I am in no position to defend or provide legal, social or moral judgment. I have not been a cancer patient and need the soothing relief to quell my pains. I have not been a schizophrenic that need to still the voices. I have not been the case or circumstance, that require some of the medicinal properties marijuana is said to possess.
From my non expert position, the effect that marijuana has on me is not the same as a cigarette or an aspirin.
Maybe the political side of legalizing marijuana is to encourage more levies of taxes. Instead of the drug being sold on the streets, it is a legal product with revenue generating streams for the patrolling bodies. Just like pharmaceutical companies have become the cornerstone for the chemicals that are traded around the world with billions of dollars in profit, maybe the marijuana industry has the potential of creating a global pharmaceutical market for the 1%.
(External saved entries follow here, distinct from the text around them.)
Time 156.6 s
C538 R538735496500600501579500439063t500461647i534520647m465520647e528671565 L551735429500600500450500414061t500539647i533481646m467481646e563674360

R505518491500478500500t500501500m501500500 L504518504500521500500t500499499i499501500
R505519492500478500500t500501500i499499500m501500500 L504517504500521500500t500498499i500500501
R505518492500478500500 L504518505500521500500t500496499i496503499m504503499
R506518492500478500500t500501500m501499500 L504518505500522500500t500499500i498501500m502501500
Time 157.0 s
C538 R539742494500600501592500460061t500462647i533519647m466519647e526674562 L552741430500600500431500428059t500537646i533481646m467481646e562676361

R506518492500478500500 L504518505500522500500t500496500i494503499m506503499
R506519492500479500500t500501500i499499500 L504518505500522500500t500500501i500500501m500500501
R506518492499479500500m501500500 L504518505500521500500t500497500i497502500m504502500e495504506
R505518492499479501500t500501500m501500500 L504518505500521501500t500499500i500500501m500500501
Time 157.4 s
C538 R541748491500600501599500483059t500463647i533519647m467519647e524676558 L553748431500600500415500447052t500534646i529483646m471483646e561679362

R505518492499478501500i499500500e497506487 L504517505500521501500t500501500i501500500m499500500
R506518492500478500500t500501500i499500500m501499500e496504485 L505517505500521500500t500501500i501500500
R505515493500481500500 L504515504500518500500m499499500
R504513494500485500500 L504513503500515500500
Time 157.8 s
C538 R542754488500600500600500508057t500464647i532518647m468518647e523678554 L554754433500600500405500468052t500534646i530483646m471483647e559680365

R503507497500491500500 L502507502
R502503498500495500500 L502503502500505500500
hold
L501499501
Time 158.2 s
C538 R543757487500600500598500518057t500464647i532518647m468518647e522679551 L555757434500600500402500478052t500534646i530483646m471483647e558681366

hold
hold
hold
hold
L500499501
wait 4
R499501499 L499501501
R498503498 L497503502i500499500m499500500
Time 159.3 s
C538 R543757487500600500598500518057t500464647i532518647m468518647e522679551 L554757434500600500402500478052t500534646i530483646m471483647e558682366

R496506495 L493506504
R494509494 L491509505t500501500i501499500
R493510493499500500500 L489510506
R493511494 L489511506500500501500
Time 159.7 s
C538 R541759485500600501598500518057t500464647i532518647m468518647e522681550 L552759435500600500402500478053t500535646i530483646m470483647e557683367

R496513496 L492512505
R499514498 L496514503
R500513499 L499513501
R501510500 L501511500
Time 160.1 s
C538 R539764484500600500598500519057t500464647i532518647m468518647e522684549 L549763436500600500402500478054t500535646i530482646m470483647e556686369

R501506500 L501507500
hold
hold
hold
It is ironic that with the new laws in Colorado the demand has spiked the price for cannabis. The user populations that have flocked to the area to purchase legal weed are paying premium dollar for their sought after drug commodity. In the article High Demand: Price Of Legal Marijuana Soars In Colorado
Rachel Gillette, executive director of the Colorado chapter of NORML, a national nonprofit seeking to make marijuana use legal nationwide said she found retailers selling top-shelf marijuana to recreational users at prices close to $400 per ounce, not including taxes.
But again, my mind analyzes. With marijuana becoming a legal substance, I envision the normalcy of being high as another health psychosis of the next millennium.
“Would you pass me that Blunt, it’s my marijuana” and now I am legally about to get high.